Pipeline variable CHECKMODE is empty and can not be overwritten inside Deployer
Summary
In gitlab-org/release-tools!1871 (merged), the pipeline variable CHECKMODE was set to $TEST and is being sent when triggering a post-deployment migrations pipeline. When TEST is set to true, this is fine. However, when TEST is left empty, this causes CHECKMODE to be empty in the Deployer pipeline (sample pipeline):
CHECKMODE can not be overwritten to false by any Job because it is a pipeline variable and has higher precedence than job-level variables.
I found this after merging the MR feat: Flip DRY_RUN to false and run PDMs in K8S as secondary (!628), which was supposed to set DRY_RUN to false but failed to do so and ended with DRY_RUN being empty.
-
DRY_RUN=$CHECKMODE: https://ops.gitlab.net/gitlab-com/gl-infra/deployer/-/blob/03a797727ee42e7e6df78955bcfd9e696af3280c/.gitlab-ci.yml#L275-278 - Comment thread with more details
In gitlab-com, we expect DRY_RUN == "false" whenever we want to make any change to the infrastructure:
For the time being, I have worked around this by setting DRY_RUN to false explicitly. However, this is not a permanent solution. I would like to come up with something that allows us to specify the dry-run mode for the PDM pipeline from ChatOps, while at the same time, leaving CHECKMODE to be completely controlled within Deployer.
This is not a problem with auto-deploy because auto-deploy pipelines triggered by release/tools do not set CHECKMODE at all.
Possible Solutions
Send TEST=false from Chatops
Note
I think we should do this. Skarbek's comment on this issue also suggests that we should do it: #21271 (comment 2584246225)
Proposal: gitlab-com/chatops!573 (merged)
Chatops currently leaves TEST empty instead of setting it to false explicitly.
This logic happens to be in the Chatops::Release::Command class, which is used by multiple commands inside chatops:
$ rg -l -F '::Chatops::Release::Command'
lib/chatops/commands/feature.rb
lib/chatops/commands/gitaly.rb
lib/chatops/commands/release.rb
lib/chatops/commands/post_deploy_migrations.rb
lib/chatops/commands/auto_deploy.rb
lib/chatops/commands/helm.rb
lib/chatops/commands/production_checks.rb
lib/chatops/commands/rollback.rb
So, the effects of such a change may need to be considered carefully?

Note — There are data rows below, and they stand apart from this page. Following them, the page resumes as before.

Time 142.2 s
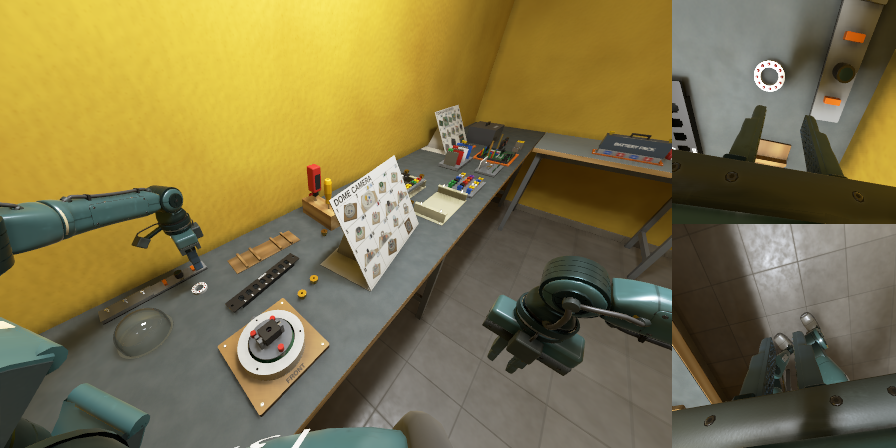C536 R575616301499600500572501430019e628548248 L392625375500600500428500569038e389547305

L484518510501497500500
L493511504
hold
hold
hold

This solution may be preferable to the other two because it is in line with what we do when Deployer triggers a pipeline in gitlab-com: We always sets DRY_RUN to the default value of false.
release/tools should send TEST instead of CHECKMODE
The value of TEST can be passed to the downstream pipeline in Deployer. We can use this value inside the before_ci.sh script in Deployer. This will leave us with the following set of dry-run variables:
- release/tools:
TEST - Deployer:
CHECKMODE - gitlab-com: 2 flags for dry-run. Both must be set to the same value.
-
DRY_RUN: Used for adding jobs to the CI pipeline -
dry_run: Used by thek-ctltool, which is a wrapper aroundhelmfile
-
Set DRY_RUN explicitly in the trigger job in Deployer
When triggering a pipeline in gitlab-com, it is possible to explicitly set DRY_RUN to false. This decentralizes the management of DRY_RUN and in my opinion makes it harder to figure out where this value is actually being set.
Other Notes
This problem was hard to debug because the prepare-variables CI job shows that CHECKMODE is false. This is because the job-level variable CHECKMODE is indeed false. However, when used inside the trigger job definition, variable precedence kicks in and the value of the pipeline variable is used!
-
Prepare job shows
CHECKMODE=false -
gitlab-com pipeline variables shows
DRY_RUNanddry_runas empty
If there is some way to avoid overloading and show the pipeline variable status inside the prepare job, that would also be a nice improvement for future developers in Deployer.